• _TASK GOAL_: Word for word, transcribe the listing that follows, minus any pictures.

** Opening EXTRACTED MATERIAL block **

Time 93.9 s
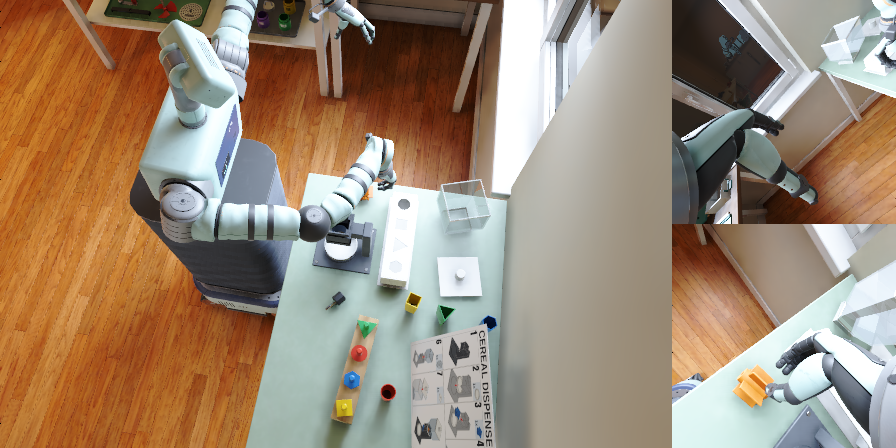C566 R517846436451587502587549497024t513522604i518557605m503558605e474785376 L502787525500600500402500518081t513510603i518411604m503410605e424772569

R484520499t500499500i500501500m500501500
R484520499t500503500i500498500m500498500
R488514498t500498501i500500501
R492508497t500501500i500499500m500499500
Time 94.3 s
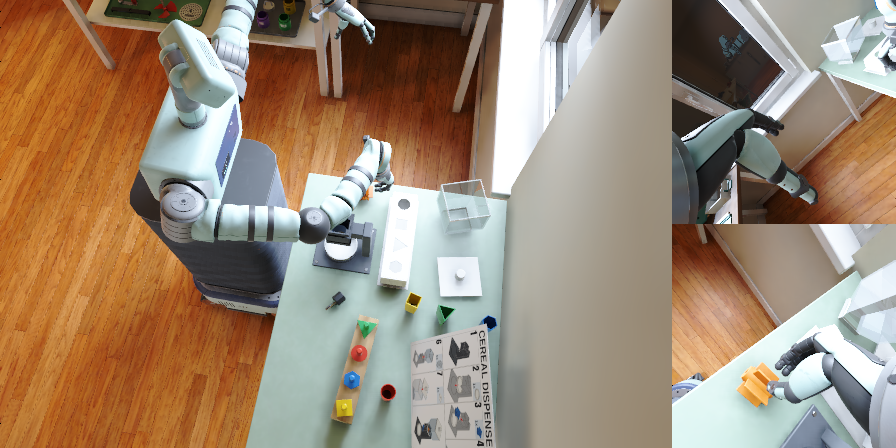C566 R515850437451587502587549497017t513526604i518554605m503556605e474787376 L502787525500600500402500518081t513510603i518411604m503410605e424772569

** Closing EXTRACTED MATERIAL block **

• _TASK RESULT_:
Time 93.9 s
C566 R517846436451587502587549497024t513522604i518557605m503558605e474785376 L502787525500600500402500518081t513510603i518411604m503410605e424772569

R484520499t500499500i500501500m500501500
R484520499t500503500i500498500m500498500
R488514498t500498501i500500501
R492508497t500501500i500499500m500499500
Time 94.3 s
C566 R515850437451587502587549497017t513526604i518554605m503556605e474787376 L502787525500600500402500518081t513510603i518411604m503410605e424772569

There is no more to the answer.